It was Danica's Friday confirmation that the 'Richard' to whom she referred was indeed the current, two-time
NASCAR Nationwide Series champion Ricky Stenhouse Jr. that blew the US media's collective mind; and at the same time, made it a story that even the most pure-minded of
NASCAR reporters couldn't avoid being pulled headlong into the abyss as well.
"I think I am just finally excited to tell someone about this," the 30-year-old told the
AP, after the previous four days of media activity had left both her and Stenhouse ducking questions about the nature of their relationship. "I know there's been a bit of a runaround this week at the media days and poor Ricky got grilled," she added, explaining that they had really not wanted to distract away from the legitimate racing news during NASCAR's press week.
No hope of that not happening once the news did finally break, however. As current Sprint Cup champion Brad Keselowski put it, the only thing that will knock the Patrick/Stenhouse story out of the
NASCAR headlines in the foreseeable future would be if fan favourite Dale Earnhardt Jr. were to win the
Daytona 500 and Juan Montoya rear-end another jet dryer. And not just separately: "Those two would have to happen at same time," Keselowski laughed.

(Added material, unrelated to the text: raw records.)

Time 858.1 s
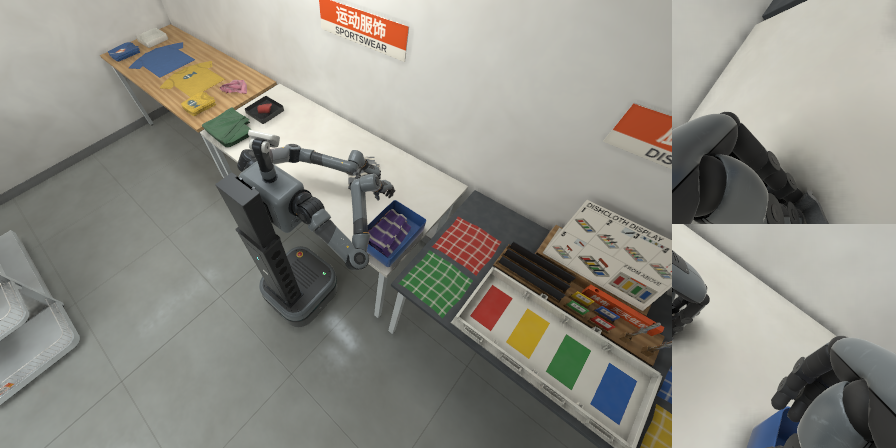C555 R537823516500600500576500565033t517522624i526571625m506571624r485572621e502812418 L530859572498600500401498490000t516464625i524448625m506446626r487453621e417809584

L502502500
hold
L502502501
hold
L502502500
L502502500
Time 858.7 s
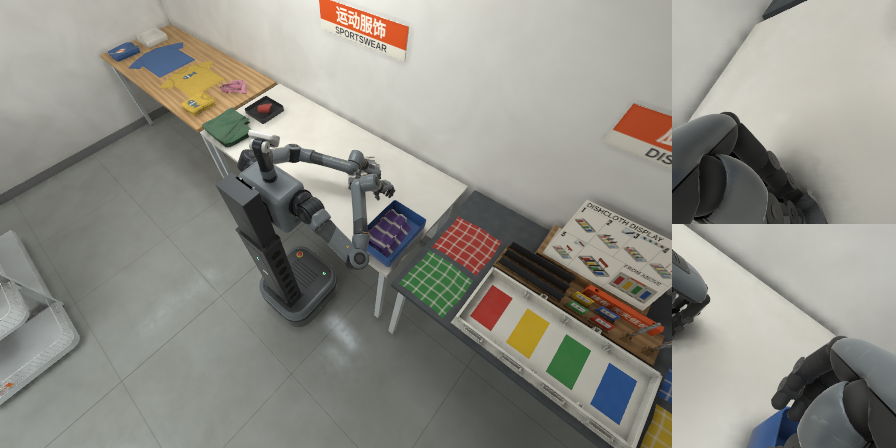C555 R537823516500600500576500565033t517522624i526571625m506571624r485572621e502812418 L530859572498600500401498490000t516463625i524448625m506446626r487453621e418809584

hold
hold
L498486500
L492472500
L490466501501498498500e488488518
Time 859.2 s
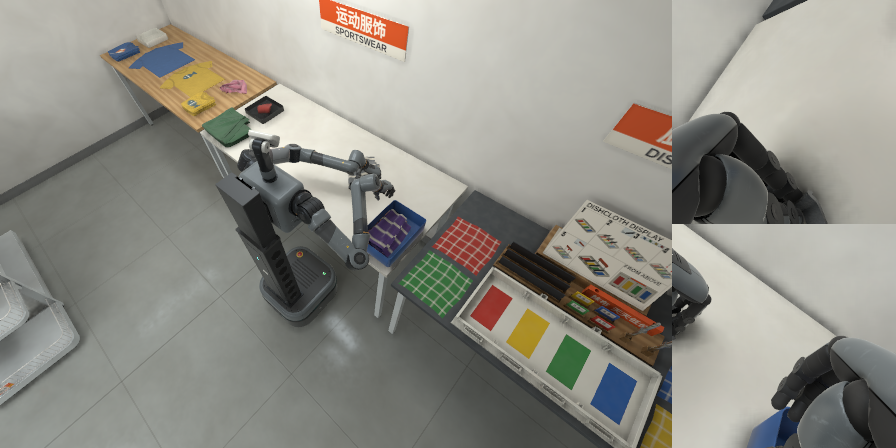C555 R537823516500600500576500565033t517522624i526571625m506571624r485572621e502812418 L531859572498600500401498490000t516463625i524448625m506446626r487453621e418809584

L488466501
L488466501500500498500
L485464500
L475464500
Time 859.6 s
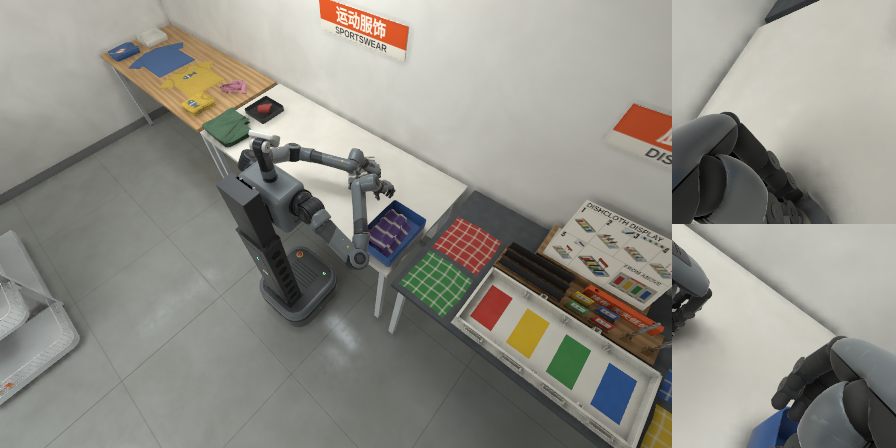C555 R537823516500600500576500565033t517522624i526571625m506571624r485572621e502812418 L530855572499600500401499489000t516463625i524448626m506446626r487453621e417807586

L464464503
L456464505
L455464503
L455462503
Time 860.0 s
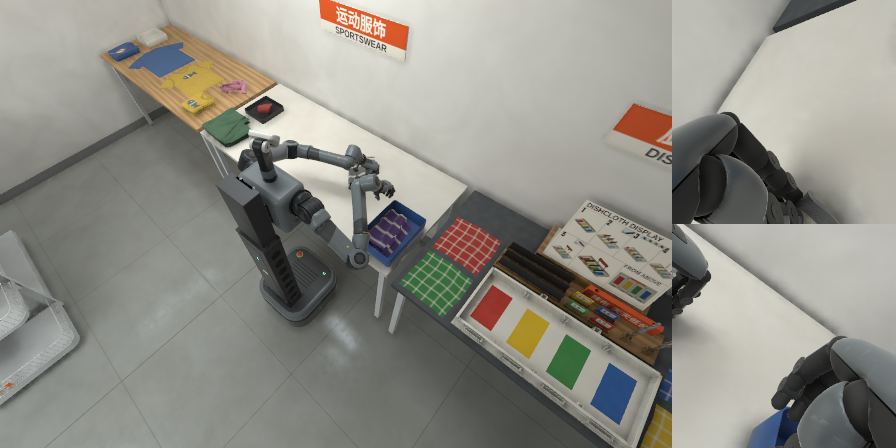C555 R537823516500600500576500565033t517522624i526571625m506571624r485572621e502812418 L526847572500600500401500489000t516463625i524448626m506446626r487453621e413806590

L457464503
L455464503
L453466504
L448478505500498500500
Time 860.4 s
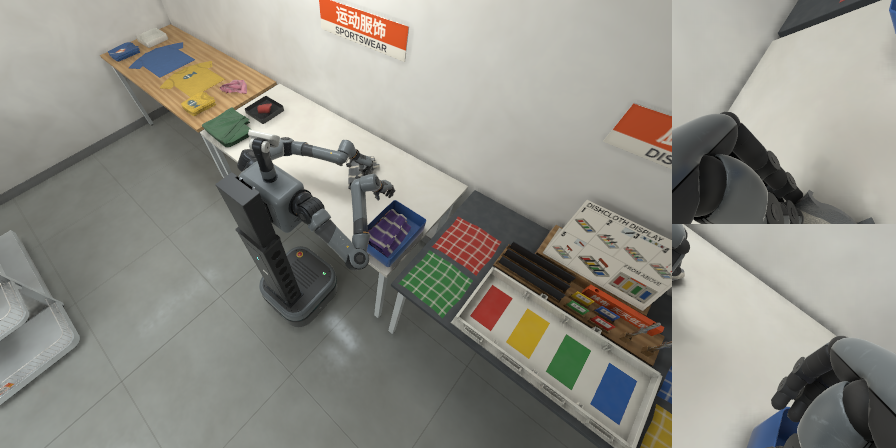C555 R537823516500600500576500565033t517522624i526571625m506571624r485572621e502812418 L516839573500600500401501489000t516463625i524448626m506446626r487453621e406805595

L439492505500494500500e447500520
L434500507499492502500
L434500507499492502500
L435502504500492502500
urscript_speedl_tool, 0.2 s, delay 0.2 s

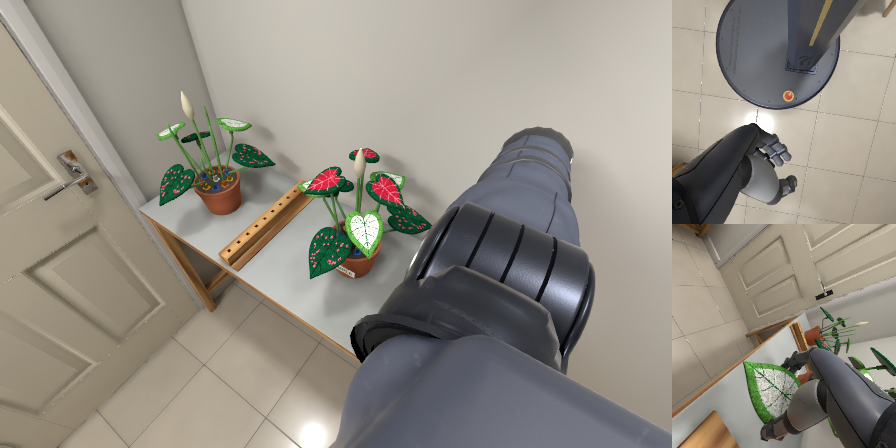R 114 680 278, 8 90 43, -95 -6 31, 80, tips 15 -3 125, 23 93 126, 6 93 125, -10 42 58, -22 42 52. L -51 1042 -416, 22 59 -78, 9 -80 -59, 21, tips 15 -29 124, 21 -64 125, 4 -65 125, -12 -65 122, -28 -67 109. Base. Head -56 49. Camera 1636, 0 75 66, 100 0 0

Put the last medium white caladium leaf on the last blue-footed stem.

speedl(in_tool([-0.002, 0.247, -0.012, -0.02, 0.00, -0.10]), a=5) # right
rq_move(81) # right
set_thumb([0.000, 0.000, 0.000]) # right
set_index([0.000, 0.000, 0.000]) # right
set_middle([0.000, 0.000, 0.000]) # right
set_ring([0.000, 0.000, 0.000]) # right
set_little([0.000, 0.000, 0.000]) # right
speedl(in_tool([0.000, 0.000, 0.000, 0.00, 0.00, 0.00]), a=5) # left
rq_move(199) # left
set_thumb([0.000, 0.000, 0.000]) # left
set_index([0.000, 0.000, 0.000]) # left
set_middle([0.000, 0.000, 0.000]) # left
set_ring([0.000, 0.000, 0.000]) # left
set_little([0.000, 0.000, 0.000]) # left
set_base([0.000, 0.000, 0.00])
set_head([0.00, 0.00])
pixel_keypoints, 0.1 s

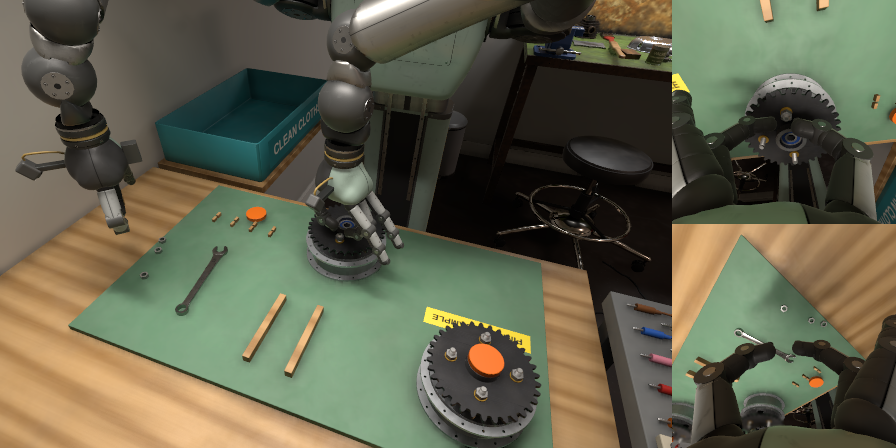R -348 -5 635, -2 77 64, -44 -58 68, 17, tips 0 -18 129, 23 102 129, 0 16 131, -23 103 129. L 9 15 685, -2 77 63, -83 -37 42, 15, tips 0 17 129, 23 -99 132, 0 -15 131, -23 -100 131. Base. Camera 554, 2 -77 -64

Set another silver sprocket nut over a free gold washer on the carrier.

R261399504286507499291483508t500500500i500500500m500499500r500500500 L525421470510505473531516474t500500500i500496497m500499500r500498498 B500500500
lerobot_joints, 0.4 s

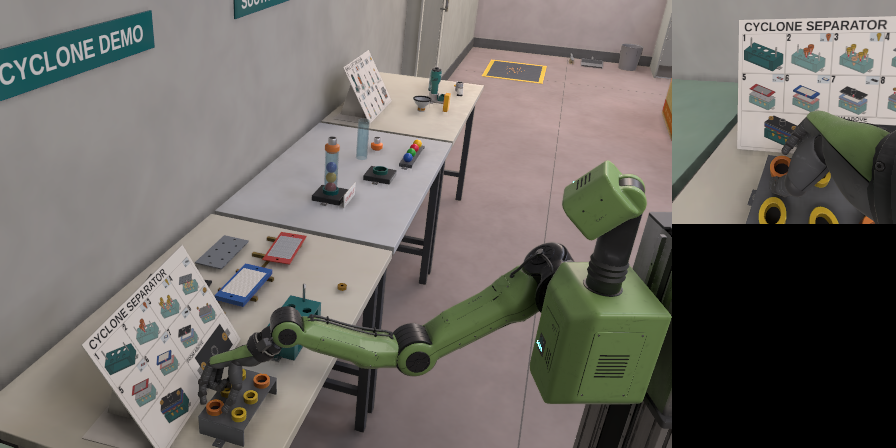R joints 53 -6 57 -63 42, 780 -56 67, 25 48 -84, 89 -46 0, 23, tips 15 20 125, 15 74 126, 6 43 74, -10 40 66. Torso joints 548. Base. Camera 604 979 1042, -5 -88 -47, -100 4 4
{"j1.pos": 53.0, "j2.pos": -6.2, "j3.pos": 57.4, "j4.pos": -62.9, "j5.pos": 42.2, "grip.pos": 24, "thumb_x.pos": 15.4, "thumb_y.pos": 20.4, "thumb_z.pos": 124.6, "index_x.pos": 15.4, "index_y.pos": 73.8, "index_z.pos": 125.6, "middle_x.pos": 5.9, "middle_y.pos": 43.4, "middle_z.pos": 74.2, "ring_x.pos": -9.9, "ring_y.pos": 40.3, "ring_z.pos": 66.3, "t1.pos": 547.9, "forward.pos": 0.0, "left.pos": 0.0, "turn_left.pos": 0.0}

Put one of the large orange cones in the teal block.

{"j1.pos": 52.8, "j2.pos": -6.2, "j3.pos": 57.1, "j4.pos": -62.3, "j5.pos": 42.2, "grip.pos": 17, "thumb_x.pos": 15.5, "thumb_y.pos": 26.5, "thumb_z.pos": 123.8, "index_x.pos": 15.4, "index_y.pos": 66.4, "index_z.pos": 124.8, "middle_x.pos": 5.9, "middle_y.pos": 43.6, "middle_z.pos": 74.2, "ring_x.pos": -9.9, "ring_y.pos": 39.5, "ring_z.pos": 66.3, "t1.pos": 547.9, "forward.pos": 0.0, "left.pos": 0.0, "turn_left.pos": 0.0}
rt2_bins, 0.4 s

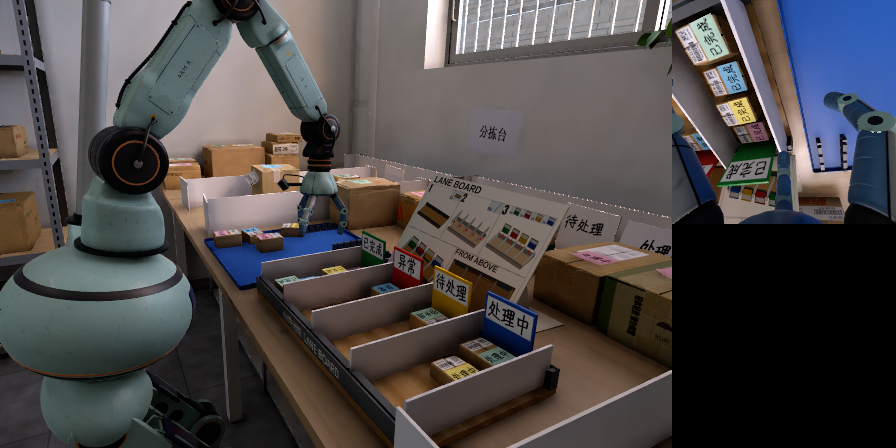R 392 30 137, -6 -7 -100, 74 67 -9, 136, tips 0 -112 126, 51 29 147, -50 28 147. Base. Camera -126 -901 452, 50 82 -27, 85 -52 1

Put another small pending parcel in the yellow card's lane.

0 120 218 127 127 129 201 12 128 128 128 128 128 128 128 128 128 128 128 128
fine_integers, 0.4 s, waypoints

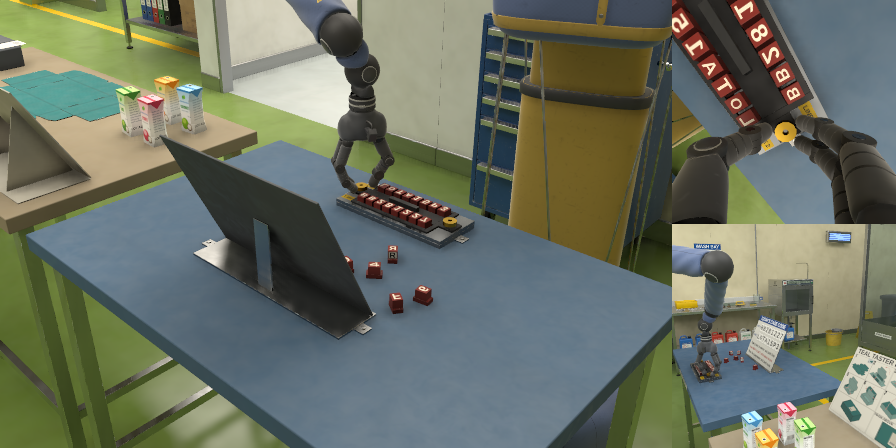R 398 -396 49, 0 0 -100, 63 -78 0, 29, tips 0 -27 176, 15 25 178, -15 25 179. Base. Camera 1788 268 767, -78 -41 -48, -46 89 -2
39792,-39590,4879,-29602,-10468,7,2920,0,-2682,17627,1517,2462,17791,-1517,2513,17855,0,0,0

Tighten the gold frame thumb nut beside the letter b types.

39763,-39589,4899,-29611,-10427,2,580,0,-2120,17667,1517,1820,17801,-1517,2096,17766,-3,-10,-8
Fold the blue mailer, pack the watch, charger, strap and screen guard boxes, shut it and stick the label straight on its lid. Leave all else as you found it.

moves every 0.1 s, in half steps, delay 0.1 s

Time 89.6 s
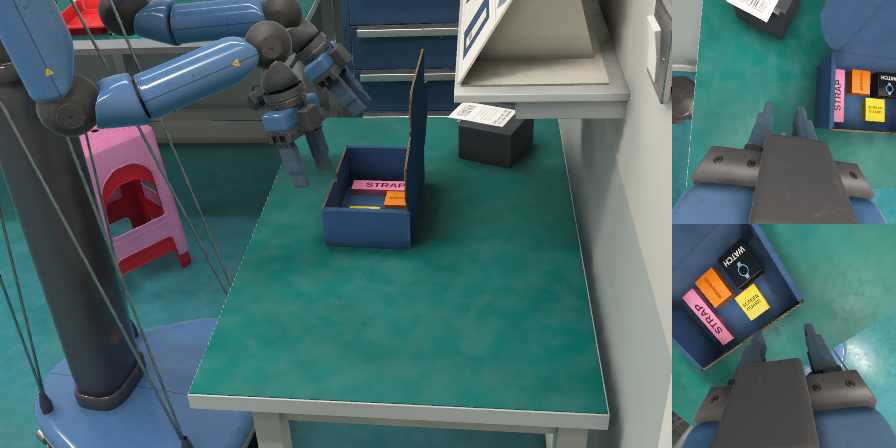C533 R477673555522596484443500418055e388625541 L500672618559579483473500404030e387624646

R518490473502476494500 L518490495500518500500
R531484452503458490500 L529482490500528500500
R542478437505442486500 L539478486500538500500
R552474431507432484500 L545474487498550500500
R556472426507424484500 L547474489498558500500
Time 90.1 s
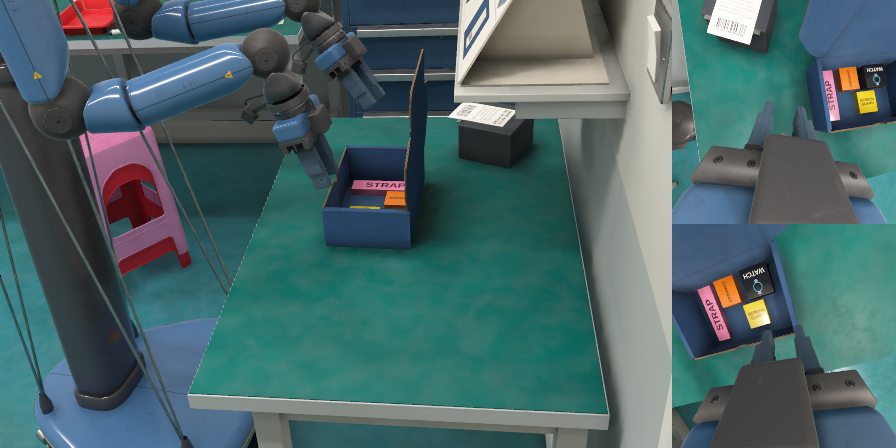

Even with that, it's hard to see the Danica/Ricky story being usurped for very long in any circumstances. After all, it's officially the first time in a major American sports division that two competitors have had a romantic relationship going in, and most of Friday was spent by people trying out new 'cute' celebrity couple nicknames for the pair (Stenica? Patricky? RickDan? Danricky? Danicky? Have your own fun with this at home.) Danica herself is used to being forever at the eye of the media storm, but you have to wonder whether Stenhouse himself knows just what he's let himself in for.
"Welcome to Kim Kardashian's world!" laughed former F1 star and now
NASCAR Sprint Cup driver Scott Speed, himself no stranger to press attention and who also met his own future wife Amanda, a motorsports PR professional, in the race paddock. "It's going to be a life experience [for Ricky], that's for sure."